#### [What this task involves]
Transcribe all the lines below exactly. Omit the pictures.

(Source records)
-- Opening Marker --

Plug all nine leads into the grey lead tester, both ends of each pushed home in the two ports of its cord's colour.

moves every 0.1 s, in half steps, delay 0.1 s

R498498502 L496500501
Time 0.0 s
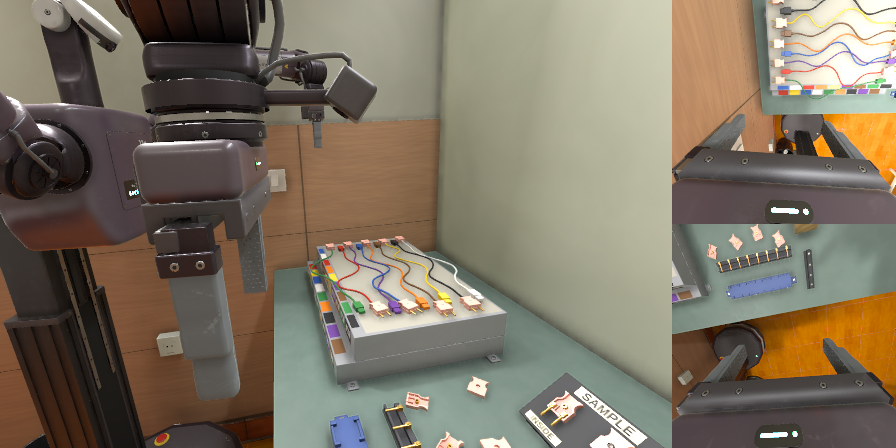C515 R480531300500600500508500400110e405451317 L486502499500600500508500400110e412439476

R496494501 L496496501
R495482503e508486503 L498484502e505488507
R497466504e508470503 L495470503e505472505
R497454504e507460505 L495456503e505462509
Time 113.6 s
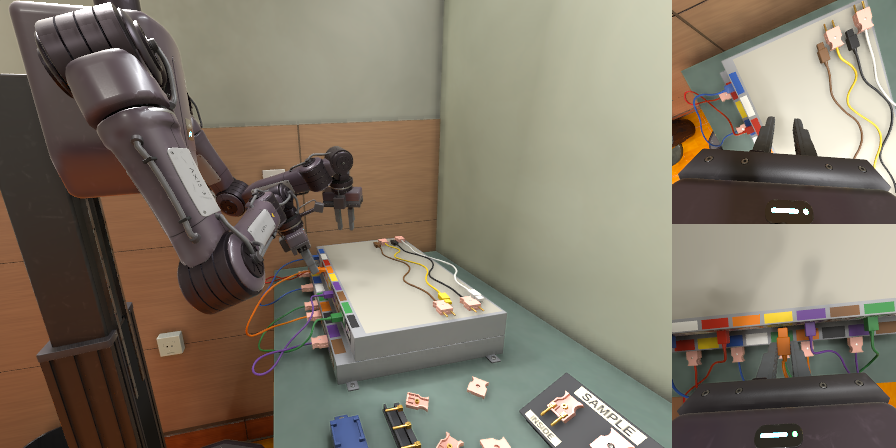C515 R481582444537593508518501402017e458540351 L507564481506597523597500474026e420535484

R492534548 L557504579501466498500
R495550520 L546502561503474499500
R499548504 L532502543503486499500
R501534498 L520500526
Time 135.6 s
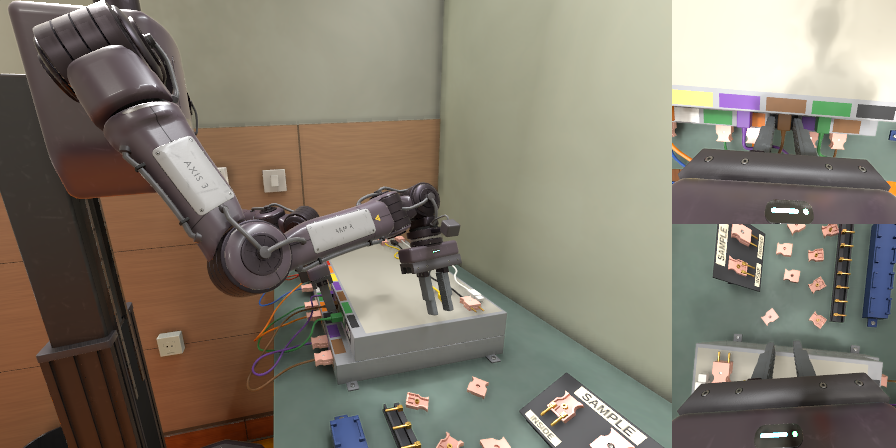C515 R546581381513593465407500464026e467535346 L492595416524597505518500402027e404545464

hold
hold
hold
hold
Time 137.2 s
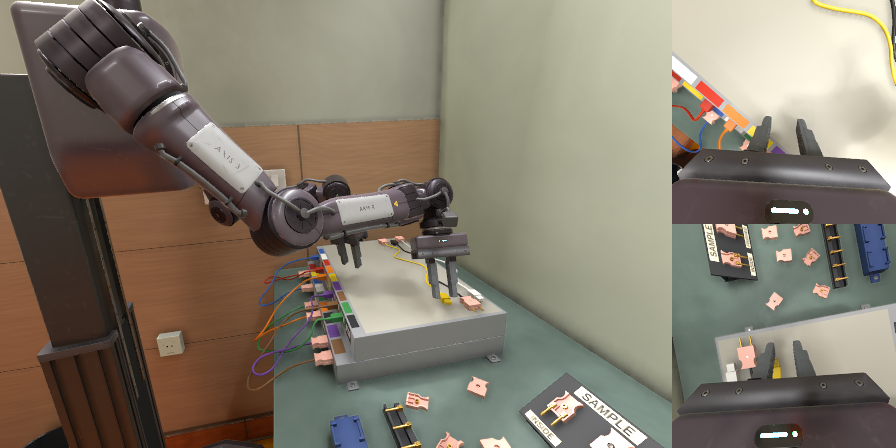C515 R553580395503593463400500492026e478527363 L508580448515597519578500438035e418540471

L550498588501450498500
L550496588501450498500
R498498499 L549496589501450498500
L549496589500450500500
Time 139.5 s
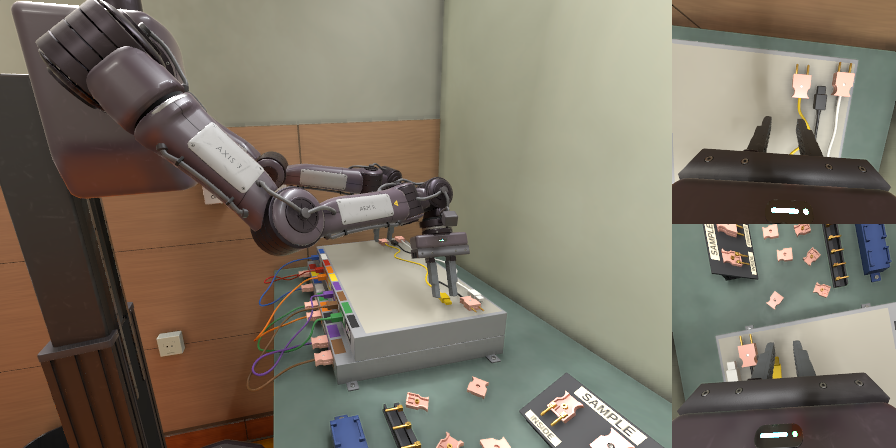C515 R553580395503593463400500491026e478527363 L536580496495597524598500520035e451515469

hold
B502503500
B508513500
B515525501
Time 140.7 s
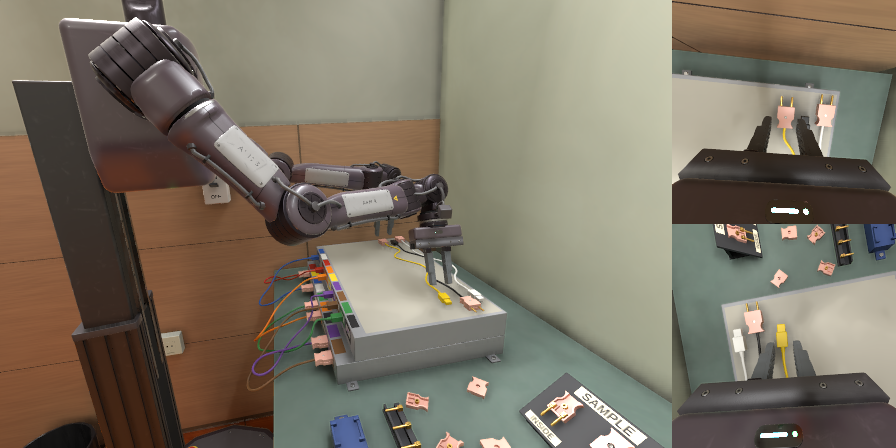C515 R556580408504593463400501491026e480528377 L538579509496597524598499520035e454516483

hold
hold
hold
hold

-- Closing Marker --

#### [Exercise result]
Plug all nine leads into the grey lead tester, both ends of each pushed home in the two ports of its cord's colour.

moves every 0.1 s, in half steps, delay 0.1 s

R498498502 L496500501
Time 0.0 s
C515 R480531300500600500508500400110e405451317 L486502499500600500508500400110e412439476

R496494501 L496496501
R495482503e508486503 L498484502e505488507
R497466504e508470503 L495470503e505472505
R497454504e507460505 L495456503e505462509
Time 113.6 s
C515 R481582444537593508518501402017e458540351 L507564481506597523597500474026e420535484

R492534548 L557504579501466498500
R495550520 L546502561503474499500
R499548504 L532502543503486499500
R501534498 L520500526
Time 135.6 s
C515 R546581381513593465407500464026e467535346 L492595416524597505518500402027e404545464

hold
hold
hold
hold
Time 137.2 s
C515 R553580395503593463400500492026e478527363 L508580448515597519578500438035e418540471

L550498588501450498500
L550496588501450498500
R498498499 L549496589501450498500
L549496589500450500500
Time 139.5 s
C515 R553580395503593463400500491026e478527363 L536580496495597524598500520035e451515469

hold
B502503500
B508513500
B515525501
Time 140.7 s
C515 R556580408504593463400501491026e480528377 L538579509496597524598499520035e454516483

hold
hold
hold
hold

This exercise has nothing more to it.